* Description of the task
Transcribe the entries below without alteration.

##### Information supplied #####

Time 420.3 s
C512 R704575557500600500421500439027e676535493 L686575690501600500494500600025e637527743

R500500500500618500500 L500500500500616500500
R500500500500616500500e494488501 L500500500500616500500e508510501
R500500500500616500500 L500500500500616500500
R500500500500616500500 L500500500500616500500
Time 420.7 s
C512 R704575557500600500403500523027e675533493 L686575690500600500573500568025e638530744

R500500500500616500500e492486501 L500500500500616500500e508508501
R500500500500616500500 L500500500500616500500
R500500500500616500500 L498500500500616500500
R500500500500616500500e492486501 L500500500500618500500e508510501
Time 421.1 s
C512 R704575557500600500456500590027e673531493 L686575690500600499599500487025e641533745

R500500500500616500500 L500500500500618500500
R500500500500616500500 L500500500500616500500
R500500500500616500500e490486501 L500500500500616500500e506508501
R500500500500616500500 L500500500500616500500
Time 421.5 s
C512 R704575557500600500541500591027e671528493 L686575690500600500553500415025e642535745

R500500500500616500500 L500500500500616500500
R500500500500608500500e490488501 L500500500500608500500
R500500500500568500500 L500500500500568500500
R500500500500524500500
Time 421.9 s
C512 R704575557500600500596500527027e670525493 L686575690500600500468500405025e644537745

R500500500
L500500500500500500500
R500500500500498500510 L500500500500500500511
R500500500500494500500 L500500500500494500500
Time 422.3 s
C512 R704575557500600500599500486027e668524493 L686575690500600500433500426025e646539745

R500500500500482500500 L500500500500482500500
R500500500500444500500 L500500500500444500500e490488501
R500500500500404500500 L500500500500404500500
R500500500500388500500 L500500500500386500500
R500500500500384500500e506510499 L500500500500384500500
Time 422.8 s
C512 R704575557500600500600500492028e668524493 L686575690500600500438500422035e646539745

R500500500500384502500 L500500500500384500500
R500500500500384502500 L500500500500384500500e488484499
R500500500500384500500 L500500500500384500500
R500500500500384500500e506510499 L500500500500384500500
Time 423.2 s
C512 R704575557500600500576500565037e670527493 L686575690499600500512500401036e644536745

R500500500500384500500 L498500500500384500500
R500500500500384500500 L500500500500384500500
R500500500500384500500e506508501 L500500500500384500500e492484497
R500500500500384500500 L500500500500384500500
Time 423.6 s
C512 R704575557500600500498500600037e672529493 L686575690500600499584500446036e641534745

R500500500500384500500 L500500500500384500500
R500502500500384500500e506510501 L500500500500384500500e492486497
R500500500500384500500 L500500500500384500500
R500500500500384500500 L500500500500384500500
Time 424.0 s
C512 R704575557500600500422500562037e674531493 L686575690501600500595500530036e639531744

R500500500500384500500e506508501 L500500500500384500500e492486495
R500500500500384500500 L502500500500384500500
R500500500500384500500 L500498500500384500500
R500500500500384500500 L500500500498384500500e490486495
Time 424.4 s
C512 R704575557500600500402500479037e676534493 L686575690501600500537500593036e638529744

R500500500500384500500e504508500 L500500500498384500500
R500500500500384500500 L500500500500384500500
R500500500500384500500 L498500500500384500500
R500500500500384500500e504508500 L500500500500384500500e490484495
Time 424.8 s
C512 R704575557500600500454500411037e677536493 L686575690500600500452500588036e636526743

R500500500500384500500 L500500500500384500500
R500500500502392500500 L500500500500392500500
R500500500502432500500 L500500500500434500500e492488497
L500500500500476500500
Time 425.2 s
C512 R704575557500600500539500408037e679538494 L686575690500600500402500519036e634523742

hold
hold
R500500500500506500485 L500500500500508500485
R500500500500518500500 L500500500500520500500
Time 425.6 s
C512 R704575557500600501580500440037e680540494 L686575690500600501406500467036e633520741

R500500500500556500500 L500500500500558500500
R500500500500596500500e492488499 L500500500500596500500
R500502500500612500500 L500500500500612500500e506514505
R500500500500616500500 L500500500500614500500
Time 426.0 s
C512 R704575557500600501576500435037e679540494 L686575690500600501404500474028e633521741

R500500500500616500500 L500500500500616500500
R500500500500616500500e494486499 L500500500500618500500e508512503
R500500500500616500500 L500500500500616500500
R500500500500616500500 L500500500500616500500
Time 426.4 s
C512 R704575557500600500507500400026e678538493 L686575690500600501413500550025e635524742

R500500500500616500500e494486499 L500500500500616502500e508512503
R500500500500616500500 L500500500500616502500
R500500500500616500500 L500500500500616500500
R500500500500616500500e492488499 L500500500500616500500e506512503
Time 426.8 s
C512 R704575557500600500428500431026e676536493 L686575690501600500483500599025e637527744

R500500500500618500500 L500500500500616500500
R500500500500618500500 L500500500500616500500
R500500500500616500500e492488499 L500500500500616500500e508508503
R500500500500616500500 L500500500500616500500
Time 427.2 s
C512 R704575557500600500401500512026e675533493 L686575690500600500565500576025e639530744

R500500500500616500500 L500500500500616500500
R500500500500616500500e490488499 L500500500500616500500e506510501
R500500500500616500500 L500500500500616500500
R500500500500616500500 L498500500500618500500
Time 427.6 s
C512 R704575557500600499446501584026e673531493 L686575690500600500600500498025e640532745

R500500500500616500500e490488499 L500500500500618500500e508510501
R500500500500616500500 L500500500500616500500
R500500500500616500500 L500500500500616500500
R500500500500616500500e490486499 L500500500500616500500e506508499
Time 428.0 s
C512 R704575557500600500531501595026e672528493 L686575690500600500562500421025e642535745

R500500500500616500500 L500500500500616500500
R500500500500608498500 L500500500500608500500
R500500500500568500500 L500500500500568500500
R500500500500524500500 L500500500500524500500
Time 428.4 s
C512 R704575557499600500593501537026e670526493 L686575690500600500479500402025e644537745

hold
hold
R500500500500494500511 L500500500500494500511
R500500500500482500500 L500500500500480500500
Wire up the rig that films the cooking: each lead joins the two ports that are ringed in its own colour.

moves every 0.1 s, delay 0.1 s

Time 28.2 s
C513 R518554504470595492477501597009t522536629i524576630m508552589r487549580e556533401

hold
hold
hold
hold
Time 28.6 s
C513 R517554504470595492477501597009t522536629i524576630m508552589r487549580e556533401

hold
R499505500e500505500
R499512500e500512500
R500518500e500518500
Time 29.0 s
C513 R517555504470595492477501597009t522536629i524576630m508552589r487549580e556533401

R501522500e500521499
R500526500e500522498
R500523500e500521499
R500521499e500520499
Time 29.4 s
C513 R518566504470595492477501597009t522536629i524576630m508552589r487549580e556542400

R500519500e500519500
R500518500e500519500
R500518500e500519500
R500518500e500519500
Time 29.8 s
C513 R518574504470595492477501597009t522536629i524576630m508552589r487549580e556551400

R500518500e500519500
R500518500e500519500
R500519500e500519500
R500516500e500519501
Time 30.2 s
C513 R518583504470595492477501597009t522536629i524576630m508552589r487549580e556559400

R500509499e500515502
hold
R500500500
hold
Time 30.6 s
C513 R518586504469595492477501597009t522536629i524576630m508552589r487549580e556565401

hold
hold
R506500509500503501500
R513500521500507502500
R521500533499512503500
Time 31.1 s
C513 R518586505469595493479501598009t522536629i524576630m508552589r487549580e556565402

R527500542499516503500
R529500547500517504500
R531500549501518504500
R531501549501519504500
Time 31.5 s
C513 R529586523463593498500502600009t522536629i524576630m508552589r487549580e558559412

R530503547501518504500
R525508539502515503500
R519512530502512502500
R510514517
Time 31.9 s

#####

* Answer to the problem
Time 420.3 s
C512 R704575557500600500421500439027e676535493 L686575690501600500494500600025e637527743

R500500500500618500500 L500500500500616500500
R500500500500616500500e494488501 L500500500500616500500e508510501
R500500500500616500500 L500500500500616500500
R500500500500616500500 L500500500500616500500
Time 420.7 s
C512 R704575557500600500403500523027e675533493 L686575690500600500573500568025e638530744

R500500500500616500500e492486501 L500500500500616500500e508508501
R500500500500616500500 L500500500500616500500
R500500500500616500500 L498500500500616500500
R500500500500616500500e492486501 L500500500500618500500e508510501
Time 421.1 s
C512 R704575557500600500456500590027e673531493 L686575690500600499599500487025e641533745

R500500500500616500500 L500500500500618500500
R500500500500616500500 L500500500500616500500
R500500500500616500500e490486501 L500500500500616500500e506508501
R500500500500616500500 L500500500500616500500
Time 421.5 s
C512 R704575557500600500541500591027e671528493 L686575690500600500553500415025e642535745

R500500500500616500500 L500500500500616500500
R500500500500608500500e490488501 L500500500500608500500
R500500500500568500500 L500500500500568500500
R500500500500524500500
Time 421.9 s
C512 R704575557500600500596500527027e670525493 L686575690500600500468500405025e644537745

R500500500
L500500500500500500500
R500500500500498500510 L500500500500500500511
R500500500500494500500 L500500500500494500500
Time 422.3 s
C512 R704575557500600500599500486027e668524493 L686575690500600500433500426025e646539745

R500500500500482500500 L500500500500482500500
R500500500500444500500 L500500500500444500500e490488501
R500500500500404500500 L500500500500404500500
R500500500500388500500 L500500500500386500500
R500500500500384500500e506510499 L500500500500384500500
Time 422.8 s
C512 R704575557500600500600500492028e668524493 L686575690500600500438500422035e646539745

R500500500500384502500 L500500500500384500500
R500500500500384502500 L500500500500384500500e488484499
R500500500500384500500 L500500500500384500500
R500500500500384500500e506510499 L500500500500384500500
Time 423.2 s
C512 R704575557500600500576500565037e670527493 L686575690499600500512500401036e644536745

R500500500500384500500 L498500500500384500500
R500500500500384500500 L500500500500384500500
R500500500500384500500e506508501 L500500500500384500500e492484497
R500500500500384500500 L500500500500384500500
Time 423.6 s
C512 R704575557500600500498500600037e672529493 L686575690500600499584500446036e641534745

R500500500500384500500 L500500500500384500500
R500502500500384500500e506510501 L500500500500384500500e492486497
R500500500500384500500 L500500500500384500500
R500500500500384500500 L500500500500384500500
Time 424.0 s
C512 R704575557500600500422500562037e674531493 L686575690501600500595500530036e639531744

R500500500500384500500e506508501 L500500500500384500500e492486495
R500500500500384500500 L502500500500384500500
R500500500500384500500 L500498500500384500500
R500500500500384500500 L500500500498384500500e490486495
Time 424.4 s
C512 R704575557500600500402500479037e676534493 L686575690501600500537500593036e638529744

R500500500500384500500e504508500 L500500500498384500500
R500500500500384500500 L500500500500384500500
R500500500500384500500 L498500500500384500500
R500500500500384500500e504508500 L500500500500384500500e490484495
Time 424.8 s
C512 R704575557500600500454500411037e677536493 L686575690500600500452500588036e636526743

R500500500500384500500 L500500500500384500500
R500500500502392500500 L500500500500392500500
R500500500502432500500 L500500500500434500500e492488497
L500500500500476500500
Time 425.2 s
C512 R704575557500600500539500408037e679538494 L686575690500600500402500519036e634523742

hold
hold
R500500500500506500485 L500500500500508500485
R500500500500518500500 L500500500500520500500
Time 425.6 s
C512 R704575557500600501580500440037e680540494 L686575690500600501406500467036e633520741

R500500500500556500500 L500500500500558500500
R500500500500596500500e492488499 L500500500500596500500
R500502500500612500500 L500500500500612500500e506514505
R500500500500616500500 L500500500500614500500
Time 426.0 s
C512 R704575557500600501576500435037e679540494 L686575690500600501404500474028e633521741

R500500500500616500500 L500500500500616500500
R500500500500616500500e494486499 L500500500500618500500e508512503
R500500500500616500500 L500500500500616500500
R500500500500616500500 L500500500500616500500
Time 426.4 s
C512 R704575557500600500507500400026e678538493 L686575690500600501413500550025e635524742

R500500500500616500500e494486499 L500500500500616502500e508512503
R500500500500616500500 L500500500500616502500
R500500500500616500500 L500500500500616500500
R500500500500616500500e492488499 L500500500500616500500e506512503
Time 426.8 s
C512 R704575557500600500428500431026e676536493 L686575690501600500483500599025e637527744

R500500500500618500500 L500500500500616500500
R500500500500618500500 L500500500500616500500
R500500500500616500500e492488499 L500500500500616500500e508508503
R500500500500616500500 L500500500500616500500
Time 427.2 s
C512 R704575557500600500401500512026e675533493 L686575690500600500565500576025e639530744

R500500500500616500500 L500500500500616500500
R500500500500616500500e490488499 L500500500500616500500e506510501
R500500500500616500500 L500500500500616500500
R500500500500616500500 L498500500500618500500
Time 427.6 s
C512 R704575557500600499446501584026e673531493 L686575690500600500600500498025e640532745

R500500500500616500500e490488499 L500500500500618500500e508510501
R500500500500616500500 L500500500500616500500
R500500500500616500500 L500500500500616500500
R500500500500616500500e490486499 L500500500500616500500e506508499
Time 428.0 s
C512 R704575557500600500531501595026e672528493 L686575690500600500562500421025e642535745

R500500500500616500500 L500500500500616500500
R500500500500608498500 L500500500500608500500
R500500500500568500500 L500500500500568500500
R500500500500524500500 L500500500500524500500
Time 428.4 s
C512 R704575557499600500593501537026e670526493 L686575690500600500479500402025e644537745

hold
hold
R500500500500494500511 L500500500500494500511
R500500500500482500500 L500500500500480500500
Wire up the rig that films the cooking: each lead joins the two ports that are ringed in its own colour.

moves every 0.1 s, delay 0.1 s

Time 28.2 s
C513 R518554504470595492477501597009t522536629i524576630m508552589r487549580e556533401

hold
hold
hold
hold
Time 28.6 s
C513 R517554504470595492477501597009t522536629i524576630m508552589r487549580e556533401

hold
R499505500e500505500
R499512500e500512500
R500518500e500518500
Time 29.0 s
C513 R517555504470595492477501597009t522536629i524576630m508552589r487549580e556533401

R501522500e500521499
R500526500e500522498
R500523500e500521499
R500521499e500520499
Time 29.4 s
C513 R518566504470595492477501597009t522536629i524576630m508552589r487549580e556542400

R500519500e500519500
R500518500e500519500
R500518500e500519500
R500518500e500519500
Time 29.8 s
C513 R518574504470595492477501597009t522536629i524576630m508552589r487549580e556551400

R500518500e500519500
R500518500e500519500
R500519500e500519500
R500516500e500519501
Time 30.2 s
C513 R518583504470595492477501597009t522536629i524576630m508552589r487549580e556559400

R500509499e500515502
hold
R500500500
hold
Time 30.6 s
C513 R518586504469595492477501597009t522536629i524576630m508552589r487549580e556565401

hold
hold
R506500509500503501500
R513500521500507502500
R521500533499512503500
Time 31.1 s
C513 R518586505469595493479501598009t522536629i524576630m508552589r487549580e556565402

R527500542499516503500
R529500547500517504500
R531500549501518504500
R531501549501519504500
Time 31.5 s
C513 R529586523463593498500502600009t522536629i524576630m508552589r487549580e558559412

R530503547501518504500
R525508539502515503500
R519512530502512502500
R510514517
Time 31.9 s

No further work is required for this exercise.